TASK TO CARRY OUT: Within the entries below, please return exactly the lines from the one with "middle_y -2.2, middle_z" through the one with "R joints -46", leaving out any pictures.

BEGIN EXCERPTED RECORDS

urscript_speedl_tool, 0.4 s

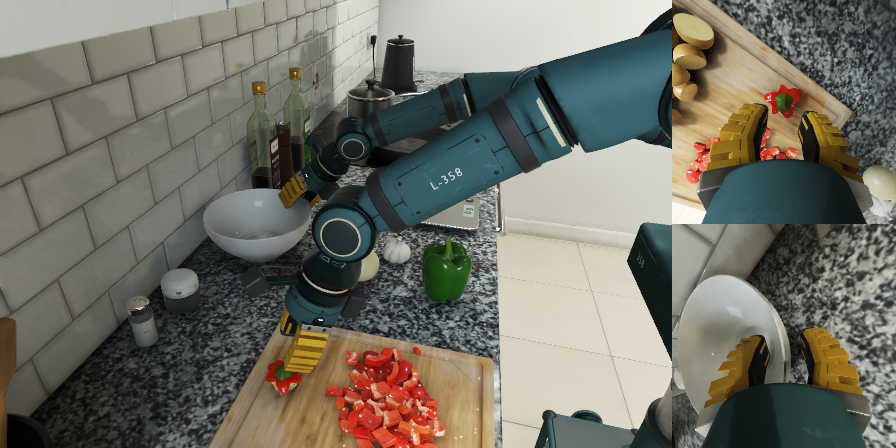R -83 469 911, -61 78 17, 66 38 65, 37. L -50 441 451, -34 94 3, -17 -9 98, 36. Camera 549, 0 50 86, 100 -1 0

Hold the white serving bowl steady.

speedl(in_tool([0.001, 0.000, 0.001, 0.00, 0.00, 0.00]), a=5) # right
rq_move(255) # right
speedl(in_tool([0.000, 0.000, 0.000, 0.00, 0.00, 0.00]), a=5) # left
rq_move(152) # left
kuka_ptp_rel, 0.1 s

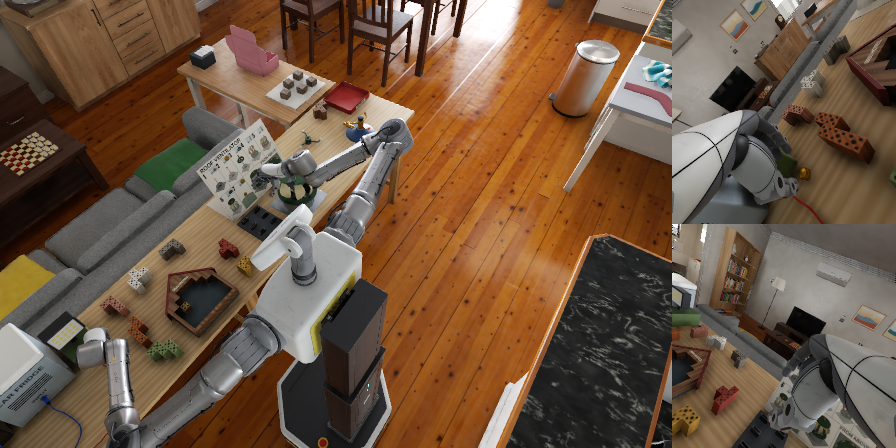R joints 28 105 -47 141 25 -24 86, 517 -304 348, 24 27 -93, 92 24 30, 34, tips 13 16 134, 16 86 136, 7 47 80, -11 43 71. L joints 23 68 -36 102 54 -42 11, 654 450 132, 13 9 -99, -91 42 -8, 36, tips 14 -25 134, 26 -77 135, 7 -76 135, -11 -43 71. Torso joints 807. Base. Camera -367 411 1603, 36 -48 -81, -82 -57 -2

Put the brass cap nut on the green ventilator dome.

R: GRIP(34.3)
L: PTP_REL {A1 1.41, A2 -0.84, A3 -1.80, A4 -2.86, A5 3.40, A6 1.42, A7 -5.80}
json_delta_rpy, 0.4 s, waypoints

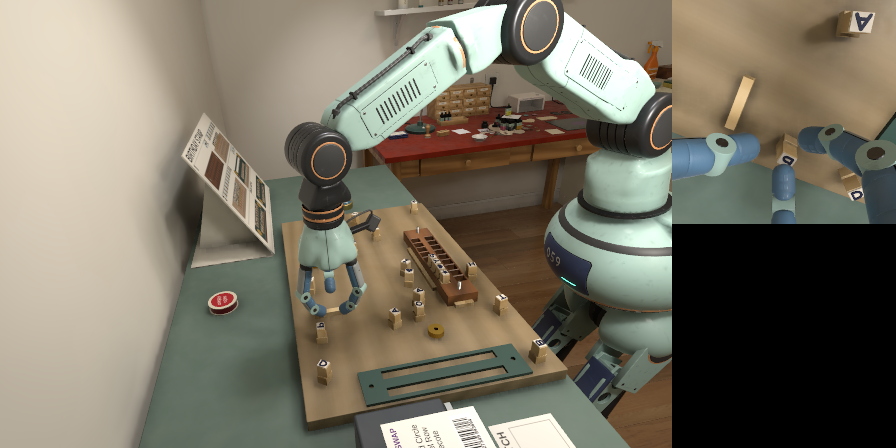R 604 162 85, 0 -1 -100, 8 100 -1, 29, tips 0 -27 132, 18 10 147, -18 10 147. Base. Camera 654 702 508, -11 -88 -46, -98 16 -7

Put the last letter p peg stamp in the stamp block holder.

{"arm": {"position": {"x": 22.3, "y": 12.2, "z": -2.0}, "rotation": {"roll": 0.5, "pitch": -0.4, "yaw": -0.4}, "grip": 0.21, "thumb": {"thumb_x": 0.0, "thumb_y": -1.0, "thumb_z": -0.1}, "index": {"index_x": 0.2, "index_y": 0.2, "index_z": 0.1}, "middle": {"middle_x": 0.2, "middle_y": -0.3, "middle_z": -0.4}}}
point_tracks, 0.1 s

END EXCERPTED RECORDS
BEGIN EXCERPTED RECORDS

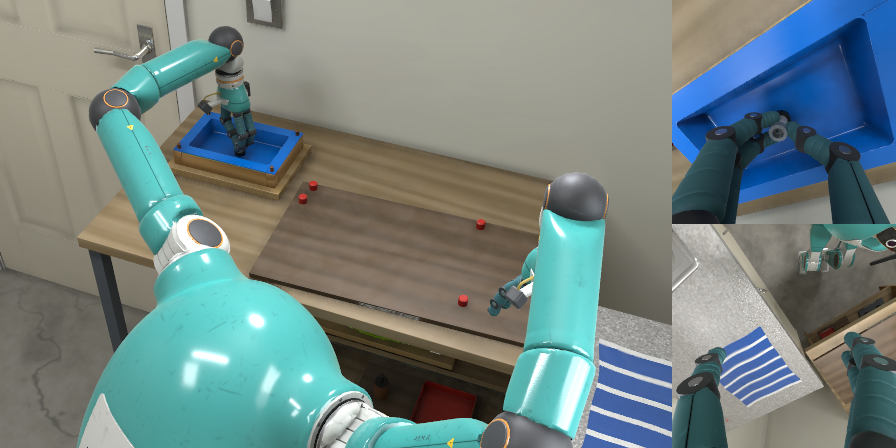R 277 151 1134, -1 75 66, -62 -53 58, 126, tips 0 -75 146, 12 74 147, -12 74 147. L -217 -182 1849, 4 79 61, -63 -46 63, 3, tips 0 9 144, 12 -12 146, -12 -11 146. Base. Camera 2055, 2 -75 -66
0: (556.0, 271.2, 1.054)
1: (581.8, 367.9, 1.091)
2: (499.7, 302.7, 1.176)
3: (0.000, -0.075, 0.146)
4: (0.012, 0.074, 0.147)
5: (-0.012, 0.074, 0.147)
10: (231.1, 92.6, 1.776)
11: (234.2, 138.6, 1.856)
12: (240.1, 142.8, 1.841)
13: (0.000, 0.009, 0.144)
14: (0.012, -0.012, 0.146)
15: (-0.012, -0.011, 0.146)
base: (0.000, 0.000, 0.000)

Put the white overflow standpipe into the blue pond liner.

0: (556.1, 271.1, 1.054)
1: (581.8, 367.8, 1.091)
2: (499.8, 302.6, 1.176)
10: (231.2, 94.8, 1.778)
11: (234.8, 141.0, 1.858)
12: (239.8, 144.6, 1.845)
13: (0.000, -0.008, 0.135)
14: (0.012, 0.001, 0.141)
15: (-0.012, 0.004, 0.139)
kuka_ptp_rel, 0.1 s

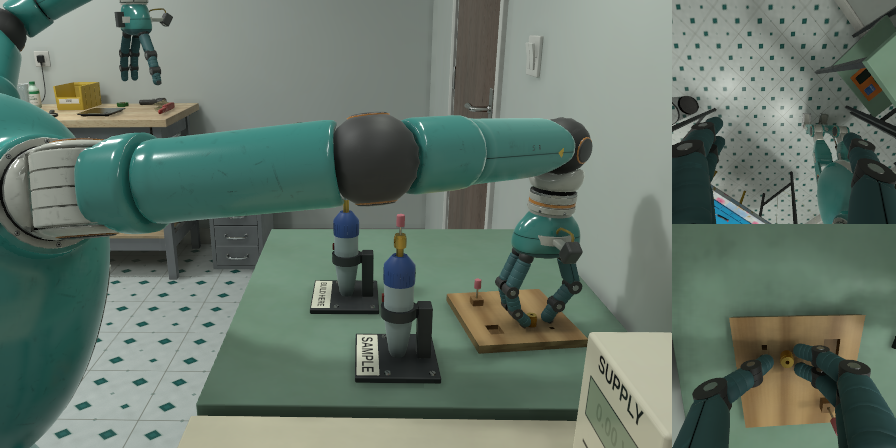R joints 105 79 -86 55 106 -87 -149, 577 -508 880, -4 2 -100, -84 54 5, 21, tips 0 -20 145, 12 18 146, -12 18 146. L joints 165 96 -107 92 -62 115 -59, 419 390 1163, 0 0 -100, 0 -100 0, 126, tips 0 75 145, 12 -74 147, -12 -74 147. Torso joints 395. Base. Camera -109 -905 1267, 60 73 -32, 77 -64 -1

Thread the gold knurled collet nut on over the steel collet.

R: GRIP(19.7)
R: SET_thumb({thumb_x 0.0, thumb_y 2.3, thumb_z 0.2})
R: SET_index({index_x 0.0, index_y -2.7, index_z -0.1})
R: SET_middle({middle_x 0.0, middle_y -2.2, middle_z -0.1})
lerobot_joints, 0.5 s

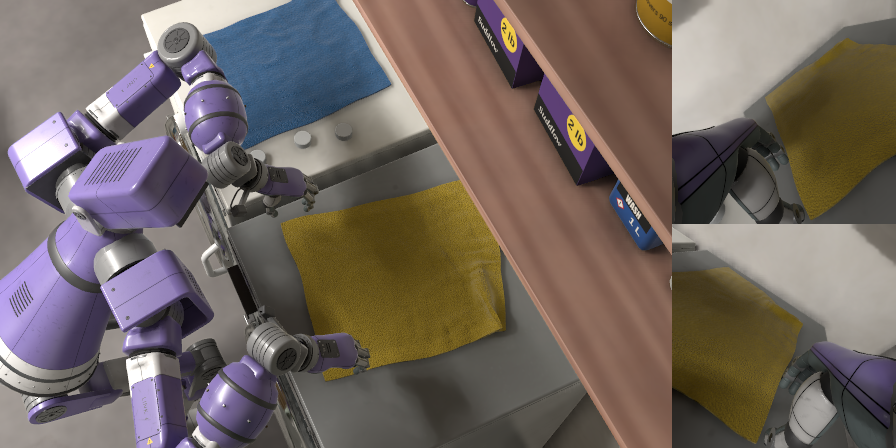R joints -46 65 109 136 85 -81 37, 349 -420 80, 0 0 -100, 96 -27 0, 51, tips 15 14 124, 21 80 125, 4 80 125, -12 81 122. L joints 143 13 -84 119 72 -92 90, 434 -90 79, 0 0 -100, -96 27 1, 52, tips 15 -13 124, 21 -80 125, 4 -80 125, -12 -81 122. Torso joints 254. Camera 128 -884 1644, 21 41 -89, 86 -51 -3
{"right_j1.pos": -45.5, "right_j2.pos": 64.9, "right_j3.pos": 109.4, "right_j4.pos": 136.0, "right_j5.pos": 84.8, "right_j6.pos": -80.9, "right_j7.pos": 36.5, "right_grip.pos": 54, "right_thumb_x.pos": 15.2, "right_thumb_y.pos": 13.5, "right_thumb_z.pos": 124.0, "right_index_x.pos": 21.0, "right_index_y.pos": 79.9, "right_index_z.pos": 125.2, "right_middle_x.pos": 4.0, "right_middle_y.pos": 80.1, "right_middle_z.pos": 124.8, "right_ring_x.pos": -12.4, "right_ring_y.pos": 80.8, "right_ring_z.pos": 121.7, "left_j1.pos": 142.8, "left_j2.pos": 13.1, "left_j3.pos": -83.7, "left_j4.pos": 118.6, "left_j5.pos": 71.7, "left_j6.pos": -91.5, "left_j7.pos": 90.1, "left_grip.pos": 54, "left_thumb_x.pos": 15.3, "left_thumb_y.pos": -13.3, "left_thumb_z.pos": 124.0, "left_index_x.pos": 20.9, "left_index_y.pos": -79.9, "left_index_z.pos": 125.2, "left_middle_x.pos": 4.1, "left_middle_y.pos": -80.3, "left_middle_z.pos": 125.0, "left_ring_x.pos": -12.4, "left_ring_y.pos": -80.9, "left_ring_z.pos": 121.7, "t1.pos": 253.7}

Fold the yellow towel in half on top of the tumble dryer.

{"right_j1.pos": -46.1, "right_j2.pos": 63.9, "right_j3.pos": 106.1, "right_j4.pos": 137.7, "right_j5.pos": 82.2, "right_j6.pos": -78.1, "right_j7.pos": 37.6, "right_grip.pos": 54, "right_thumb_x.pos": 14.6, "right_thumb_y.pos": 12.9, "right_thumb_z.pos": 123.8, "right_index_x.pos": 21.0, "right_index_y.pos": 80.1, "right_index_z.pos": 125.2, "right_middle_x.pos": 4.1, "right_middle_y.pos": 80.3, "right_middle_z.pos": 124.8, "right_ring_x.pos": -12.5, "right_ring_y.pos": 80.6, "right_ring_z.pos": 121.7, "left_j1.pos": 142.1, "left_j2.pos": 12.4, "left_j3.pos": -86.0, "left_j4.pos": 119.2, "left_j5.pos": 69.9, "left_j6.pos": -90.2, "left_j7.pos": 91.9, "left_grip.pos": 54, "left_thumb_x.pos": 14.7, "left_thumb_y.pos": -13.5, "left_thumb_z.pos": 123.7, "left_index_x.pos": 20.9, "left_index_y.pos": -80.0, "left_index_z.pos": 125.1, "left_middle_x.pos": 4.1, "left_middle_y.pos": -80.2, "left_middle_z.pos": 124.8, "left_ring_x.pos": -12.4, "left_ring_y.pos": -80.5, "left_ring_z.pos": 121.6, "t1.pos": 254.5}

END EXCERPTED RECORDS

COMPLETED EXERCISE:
R: SET_middle({middle_x 0.0, middle_y -2.2, middle_z -0.1})
lerobot_joints, 0.5 s

R joints -46 65 109 136 85 -81 37, 349 -420 80, 0 0 -100, 96 -27 0, 51, tips 15 14 124, 21 80 125, 4 80 125, -12 81 122. L joints 143 13 -84 119 72 -92 90, 434 -90 79, 0 0 -100, -96 27 1, 52, tips 15 -13 124, 21 -80 125, 4 -80 125, -12 -81 122. Torso joints 254. Camera 128 -884 1644, 21 41 -89, 86 -51 -3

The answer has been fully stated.